14 сентября
Александринский театр
Премьера, открытие сезона
«Сирано» Николая Рощина хорош уже тем, что не использует размазанно-слащавый перевод Щепкиной-Куперник. Текст пьесы предельно сокращен - сведен к нескольким ключевым сценам: нападение Сирано на актера Монфлери, сражение с сотней оскорбленных, история с Роксаной и красавцем Кристианом, война, окончательное объяснение с Роксаной и смерть Сирано. Для этих сцен режиссер использует подстрочник французского текста, а иногда герои начинают декламировать и сам оригинальный текст, создавая ощущение аутентичности. Попытка аутентичности, казалось бы, контрастирует с тенденцией осовременить события (Сирано сражается не с оскорбленными дворянами, а с хорошо экипированным отрядом ОМОНа, он убежденный радикал, почти террорист и ненавидит все связанное с властью), но при ближайшем рассмотрении эти две линии органично переплетаются: в облике Сирано нам показывают вечно современное настоящее искусство. Герой Ростана становится поэтом андеграунда, великим для своих друзей и не слишком известным широкой публике, а его трагическая любовь - произведением концептуального искусства, в которой два человека слились в одного субъекта любви, а жизнь и искусство совершенно нераздельны.
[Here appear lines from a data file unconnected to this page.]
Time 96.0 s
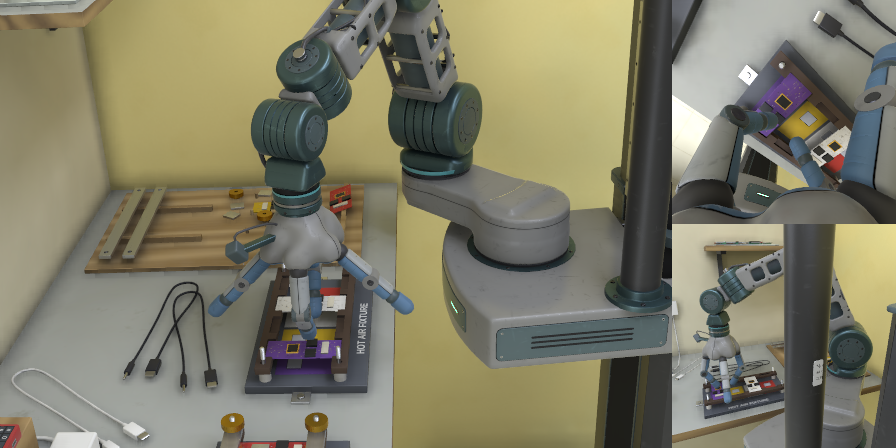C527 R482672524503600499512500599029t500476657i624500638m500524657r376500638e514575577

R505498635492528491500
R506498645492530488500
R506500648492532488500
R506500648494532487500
Примерно половину спектакля занимает другая пьеса: пьеса кардинала, поставленная Монфлери. Это дает Николаю Рощину возможность сделать многоликую пародию: на классический театр с его пафосом и спецэффектами; на театр, служащий власти, но притворяющийся самостоятельным; на театр прямолинейно-тенденциозный - и в целом на поверхностное, картонно-красивое представление о прекрасном. Пародия очень смешная, местами совершенно неожиданная, движущаяся тонкими намеками и благодаря этому вмещающая очень многие театральные размышления сегодняшнего дня.
И в ней, этой пародии, главная проблема спектакля. Она, кажется, получилась ярче, чем история Сирано. Тем более, что Иван Волков (по-видимому, очень разносторонний человек: ему принадлежит и музыка к спектаклю) играет Сирано весьма посредственно. Нет в нем очарования гения. Поэтому, когда после смерти Бержерака минут двадцать перед нами разыгрывается пьеса Монфлери, мы легко забываем о борце за подлинное искусство и с интересом следим за перипетиями искусства пошлого, но гениально вышученного. Собственно, вся история Сирано в финале кажется ненужным приложением к пьесе Монфлери.
Вот в этом видится нам диалектическая ошибка режиссера. А в остальном - яркий и завораживающий спектакль, но цельностью и ясностью замысла несколько уступающий «Бане».